Cities have a long history of local business development, he says, but they are less equipped to deal with rescue efforts.
“The challenge for cities is that they’ve got their own fiscal crises to deal with,” says Professor Seidman. Yet for development programs “to make a difference,” he says, they must be done on a huge scale.
That concern percolates through Lakeport, which approved the loan scheme last month.
“There’s a fear there that this may be a bit more risky than any of us know,” says Mr. Knoll of the redevelopment agency. “What are we going to be looking at a year from now if the businesses need to close and can’t make repayments?”
But, he adds, “rural communities don’t seem to be getting the attention through the federal recovery program that a lot of the urban areas are getting. We’re not sure if we’re going to get much help.”
In truth, many urban areas are simply retasking federal money that they have received for other purposes.
Boston recently announced the creation of a $350,000 microloan program that uses federal grant money that the city has on hand to target struggling businesses in poorer parts of the city. The goal is to help businesses overcome a loss of cash flow and a tight credit market. The beneficiaries so far include an ethnic food market and a discount store, both of which received $25,000 to help keep their doors open, says Kerry O’Brien, spokeswoman for Boston’s Department of Neighborhood Development.

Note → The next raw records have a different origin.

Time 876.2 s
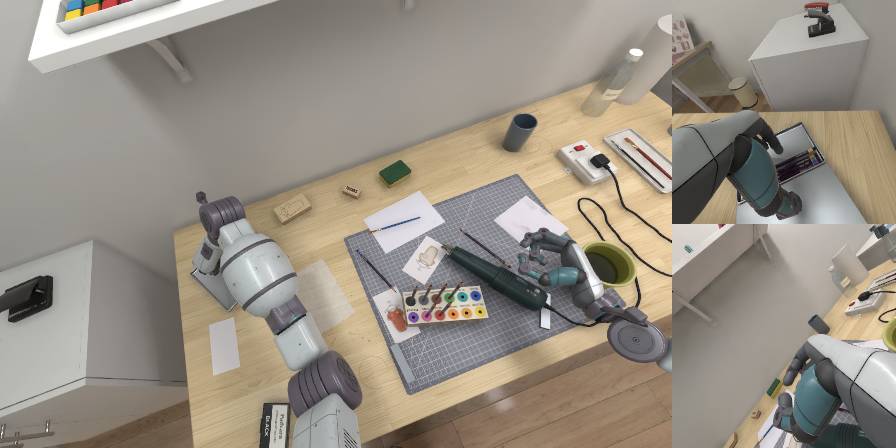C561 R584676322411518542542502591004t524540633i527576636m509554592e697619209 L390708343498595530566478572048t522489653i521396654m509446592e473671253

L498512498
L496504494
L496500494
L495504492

On a more expansive level, San Francisco is using $23.8 million of federal money to entice companies to set up shop in struggling parts of the city. The effort is part of a five-part stimulus plan that draws on federal and local funds to pay for construction projects, training programs, and recruitment of overseas industries – particularly from China. Similar microloan efforts are underway or in planning stages from Bayonne, N.J., to Boulder, Colo.
“There is some potential for success here, with just keeping people employed, even if at some point the companies don’t make it. Until we get some job growth that would be beneficial,” says Michael Wasylenko, professor of economics at Syracuse University in New York. “The downside is: Are we just delaying the inevitable? That’s a very hard thing to assess, especially with small businesses.”
Professor Wasylenko’s hesitation reflects a wider concern with emergency business stabilization. There is little way of knowing if the preserved businesses will be the types of businesses that will thrive in an altered, post-crisis economy.
In New York City, such concerns are paramount. The city is embarking on a $10 billion stimulus program. Some $3 million of that will be allotted to the earliest stages of business development – helping entrepreneurs to move from an idea to a viable business model. It also will provide office space and training programs.
“You have to invest for the future at time when you are hurting the most,” says Seth Pinsky, president of the city’s Economic Development Corporation.
In Lakeport, Roy Fields is still hopeful there will be a future for his swimwear and boat-rental shop, On The Waterfront. It’s far too early to close up shop, he says, but revenue is down to $30,000 a month – $50,000 below his usual break-even point. Mr. Fields’ business was what Knoll, the city’s redevelopment director, had in mind when he came up with the city loan-stabilization program.
“I’m trying not to put my hand out, I’m trying to make it on my own,” Fields says. But many businesses, and quite possibly his own shop, won’t survive without a cash infusion, he adds.
“We need each other to survive, especially in a small community,” Fields says. “What [Knoll]’s doing over there is worth watching.”